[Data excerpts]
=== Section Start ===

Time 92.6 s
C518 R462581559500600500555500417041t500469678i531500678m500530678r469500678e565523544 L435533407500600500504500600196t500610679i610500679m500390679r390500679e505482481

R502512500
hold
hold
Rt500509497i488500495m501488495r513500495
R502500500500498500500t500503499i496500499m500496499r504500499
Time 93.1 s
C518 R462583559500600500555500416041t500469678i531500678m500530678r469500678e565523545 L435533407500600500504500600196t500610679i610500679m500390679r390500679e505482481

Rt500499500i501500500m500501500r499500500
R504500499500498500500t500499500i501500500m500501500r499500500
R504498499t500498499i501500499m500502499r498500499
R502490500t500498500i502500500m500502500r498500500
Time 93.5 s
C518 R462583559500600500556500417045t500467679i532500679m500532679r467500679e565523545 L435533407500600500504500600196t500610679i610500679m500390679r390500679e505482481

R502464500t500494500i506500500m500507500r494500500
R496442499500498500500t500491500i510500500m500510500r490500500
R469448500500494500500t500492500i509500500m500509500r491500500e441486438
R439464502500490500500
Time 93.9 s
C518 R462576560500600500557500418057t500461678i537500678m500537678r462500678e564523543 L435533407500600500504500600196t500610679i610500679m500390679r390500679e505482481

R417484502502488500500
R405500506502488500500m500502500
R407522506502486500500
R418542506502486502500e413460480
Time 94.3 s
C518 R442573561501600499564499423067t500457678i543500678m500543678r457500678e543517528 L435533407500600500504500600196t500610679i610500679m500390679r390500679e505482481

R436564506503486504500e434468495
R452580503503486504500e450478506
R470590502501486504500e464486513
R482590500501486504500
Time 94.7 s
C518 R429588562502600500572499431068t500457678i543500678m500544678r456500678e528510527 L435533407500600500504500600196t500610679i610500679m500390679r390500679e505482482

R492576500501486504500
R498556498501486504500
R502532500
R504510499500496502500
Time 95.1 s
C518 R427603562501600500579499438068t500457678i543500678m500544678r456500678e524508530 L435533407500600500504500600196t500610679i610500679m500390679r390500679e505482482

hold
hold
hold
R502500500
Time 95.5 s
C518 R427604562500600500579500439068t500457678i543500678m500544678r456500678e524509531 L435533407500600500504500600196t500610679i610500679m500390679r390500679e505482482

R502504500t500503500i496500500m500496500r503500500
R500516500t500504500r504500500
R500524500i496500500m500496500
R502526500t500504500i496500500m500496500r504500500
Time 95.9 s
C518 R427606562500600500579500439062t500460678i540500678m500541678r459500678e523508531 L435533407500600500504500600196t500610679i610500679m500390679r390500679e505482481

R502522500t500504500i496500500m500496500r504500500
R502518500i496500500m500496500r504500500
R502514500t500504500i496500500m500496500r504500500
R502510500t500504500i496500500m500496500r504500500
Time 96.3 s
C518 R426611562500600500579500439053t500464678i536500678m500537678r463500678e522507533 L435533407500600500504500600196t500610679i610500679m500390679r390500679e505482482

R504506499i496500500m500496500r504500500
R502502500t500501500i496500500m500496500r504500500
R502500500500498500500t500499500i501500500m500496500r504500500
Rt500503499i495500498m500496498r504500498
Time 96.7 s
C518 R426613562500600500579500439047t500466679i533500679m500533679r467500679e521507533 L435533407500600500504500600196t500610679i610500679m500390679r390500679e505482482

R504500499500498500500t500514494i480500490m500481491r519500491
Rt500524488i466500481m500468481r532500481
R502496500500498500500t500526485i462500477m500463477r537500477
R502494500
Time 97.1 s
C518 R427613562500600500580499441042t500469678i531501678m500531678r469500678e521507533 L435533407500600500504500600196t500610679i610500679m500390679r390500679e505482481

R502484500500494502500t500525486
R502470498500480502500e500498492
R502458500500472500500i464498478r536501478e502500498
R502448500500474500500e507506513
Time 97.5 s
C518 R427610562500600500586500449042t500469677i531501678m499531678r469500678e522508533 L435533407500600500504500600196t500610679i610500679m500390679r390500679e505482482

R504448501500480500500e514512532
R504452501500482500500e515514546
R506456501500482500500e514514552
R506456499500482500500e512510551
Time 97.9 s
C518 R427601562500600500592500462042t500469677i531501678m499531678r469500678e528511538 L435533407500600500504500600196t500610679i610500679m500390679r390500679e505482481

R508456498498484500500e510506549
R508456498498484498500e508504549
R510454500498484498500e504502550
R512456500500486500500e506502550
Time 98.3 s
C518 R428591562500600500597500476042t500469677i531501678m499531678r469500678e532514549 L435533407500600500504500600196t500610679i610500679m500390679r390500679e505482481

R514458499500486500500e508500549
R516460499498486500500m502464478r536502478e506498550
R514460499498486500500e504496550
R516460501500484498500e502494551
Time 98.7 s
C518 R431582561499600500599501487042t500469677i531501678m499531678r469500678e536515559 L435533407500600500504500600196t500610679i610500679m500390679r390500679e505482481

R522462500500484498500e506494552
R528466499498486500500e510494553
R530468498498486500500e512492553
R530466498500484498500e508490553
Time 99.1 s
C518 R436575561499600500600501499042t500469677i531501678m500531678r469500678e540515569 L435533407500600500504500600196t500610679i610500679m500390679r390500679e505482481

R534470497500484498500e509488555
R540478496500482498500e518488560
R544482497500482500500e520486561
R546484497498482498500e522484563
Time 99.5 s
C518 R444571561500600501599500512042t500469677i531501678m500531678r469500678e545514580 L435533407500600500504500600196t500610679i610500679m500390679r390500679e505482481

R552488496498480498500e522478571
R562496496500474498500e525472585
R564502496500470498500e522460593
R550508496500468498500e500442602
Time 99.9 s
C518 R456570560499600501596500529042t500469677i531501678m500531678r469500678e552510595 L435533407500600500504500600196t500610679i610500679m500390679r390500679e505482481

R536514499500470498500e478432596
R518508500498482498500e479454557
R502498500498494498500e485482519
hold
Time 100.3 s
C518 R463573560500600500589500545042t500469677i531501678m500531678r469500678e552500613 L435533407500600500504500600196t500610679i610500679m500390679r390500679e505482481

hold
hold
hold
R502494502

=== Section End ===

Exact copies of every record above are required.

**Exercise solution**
Time 92.6 s
C518 R462581559500600500555500417041t500469678i531500678m500530678r469500678e565523544 L435533407500600500504500600196t500610679i610500679m500390679r390500679e505482481

R502512500
hold
hold
Rt500509497i488500495m501488495r513500495
R502500500500498500500t500503499i496500499m500496499r504500499
Time 93.1 s
C518 R462583559500600500555500416041t500469678i531500678m500530678r469500678e565523545 L435533407500600500504500600196t500610679i610500679m500390679r390500679e505482481

Rt500499500i501500500m500501500r499500500
R504500499500498500500t500499500i501500500m500501500r499500500
R504498499t500498499i501500499m500502499r498500499
R502490500t500498500i502500500m500502500r498500500
Time 93.5 s
C518 R462583559500600500556500417045t500467679i532500679m500532679r467500679e565523545 L435533407500600500504500600196t500610679i610500679m500390679r390500679e505482481

R502464500t500494500i506500500m500507500r494500500
R496442499500498500500t500491500i510500500m500510500r490500500
R469448500500494500500t500492500i509500500m500509500r491500500e441486438
R439464502500490500500
Time 93.9 s
C518 R462576560500600500557500418057t500461678i537500678m500537678r462500678e564523543 L435533407500600500504500600196t500610679i610500679m500390679r390500679e505482481

R417484502502488500500
R405500506502488500500m500502500
R407522506502486500500
R418542506502486502500e413460480
Time 94.3 s
C518 R442573561501600499564499423067t500457678i543500678m500543678r457500678e543517528 L435533407500600500504500600196t500610679i610500679m500390679r390500679e505482481

R436564506503486504500e434468495
R452580503503486504500e450478506
R470590502501486504500e464486513
R482590500501486504500
Time 94.7 s
C518 R429588562502600500572499431068t500457678i543500678m500544678r456500678e528510527 L435533407500600500504500600196t500610679i610500679m500390679r390500679e505482482

R492576500501486504500
R498556498501486504500
R502532500
R504510499500496502500
Time 95.1 s
C518 R427603562501600500579499438068t500457678i543500678m500544678r456500678e524508530 L435533407500600500504500600196t500610679i610500679m500390679r390500679e505482482

hold
hold
hold
R502500500
Time 95.5 s
C518 R427604562500600500579500439068t500457678i543500678m500544678r456500678e524509531 L435533407500600500504500600196t500610679i610500679m500390679r390500679e505482482

R502504500t500503500i496500500m500496500r503500500
R500516500t500504500r504500500
R500524500i496500500m500496500
R502526500t500504500i496500500m500496500r504500500
Time 95.9 s
C518 R427606562500600500579500439062t500460678i540500678m500541678r459500678e523508531 L435533407500600500504500600196t500610679i610500679m500390679r390500679e505482481

R502522500t500504500i496500500m500496500r504500500
R502518500i496500500m500496500r504500500
R502514500t500504500i496500500m500496500r504500500
R502510500t500504500i496500500m500496500r504500500
Time 96.3 s
C518 R426611562500600500579500439053t500464678i536500678m500537678r463500678e522507533 L435533407500600500504500600196t500610679i610500679m500390679r390500679e505482482

R504506499i496500500m500496500r504500500
R502502500t500501500i496500500m500496500r504500500
R502500500500498500500t500499500i501500500m500496500r504500500
Rt500503499i495500498m500496498r504500498
Time 96.7 s
C518 R426613562500600500579500439047t500466679i533500679m500533679r467500679e521507533 L435533407500600500504500600196t500610679i610500679m500390679r390500679e505482482

R504500499500498500500t500514494i480500490m500481491r519500491
Rt500524488i466500481m500468481r532500481
R502496500500498500500t500526485i462500477m500463477r537500477
R502494500
Time 97.1 s
C518 R427613562500600500580499441042t500469678i531501678m500531678r469500678e521507533 L435533407500600500504500600196t500610679i610500679m500390679r390500679e505482481

R502484500500494502500t500525486
R502470498500480502500e500498492
R502458500500472500500i464498478r536501478e502500498
R502448500500474500500e507506513
Time 97.5 s
C518 R427610562500600500586500449042t500469677i531501678m499531678r469500678e522508533 L435533407500600500504500600196t500610679i610500679m500390679r390500679e505482482

R504448501500480500500e514512532
R504452501500482500500e515514546
R506456501500482500500e514514552
R506456499500482500500e512510551
Time 97.9 s
C518 R427601562500600500592500462042t500469677i531501678m499531678r469500678e528511538 L435533407500600500504500600196t500610679i610500679m500390679r390500679e505482481

R508456498498484500500e510506549
R508456498498484498500e508504549
R510454500498484498500e504502550
R512456500500486500500e506502550
Time 98.3 s
C518 R428591562500600500597500476042t500469677i531501678m499531678r469500678e532514549 L435533407500600500504500600196t500610679i610500679m500390679r390500679e505482481

R514458499500486500500e508500549
R516460499498486500500m502464478r536502478e506498550
R514460499498486500500e504496550
R516460501500484498500e502494551
Time 98.7 s
C518 R431582561499600500599501487042t500469677i531501678m499531678r469500678e536515559 L435533407500600500504500600196t500610679i610500679m500390679r390500679e505482481

R522462500500484498500e506494552
R528466499498486500500e510494553
R530468498498486500500e512492553
R530466498500484498500e508490553
Time 99.1 s
C518 R436575561499600500600501499042t500469677i531501678m500531678r469500678e540515569 L435533407500600500504500600196t500610679i610500679m500390679r390500679e505482481

R534470497500484498500e509488555
R540478496500482498500e518488560
R544482497500482500500e520486561
R546484497498482498500e522484563
Time 99.5 s
C518 R444571561500600501599500512042t500469677i531501678m500531678r469500678e545514580 L435533407500600500504500600196t500610679i610500679m500390679r390500679e505482481

R552488496498480498500e522478571
R562496496500474498500e525472585
R564502496500470498500e522460593
R550508496500468498500e500442602
Time 99.9 s
C518 R456570560499600501596500529042t500469677i531501678m500531678r469500678e552510595 L435533407500600500504500600196t500610679i610500679m500390679r390500679e505482481

R536514499500470498500e478432596
R518508500498482498500e479454557
R502498500498494498500e485482519
hold
Time 100.3 s
C518 R463573560500600500589500545042t500469677i531501678m500531678r469500678e552500613 L435533407500600500504500600196t500610679i610500679m500390679r390500679e505482481

hold
hold
hold
R502494502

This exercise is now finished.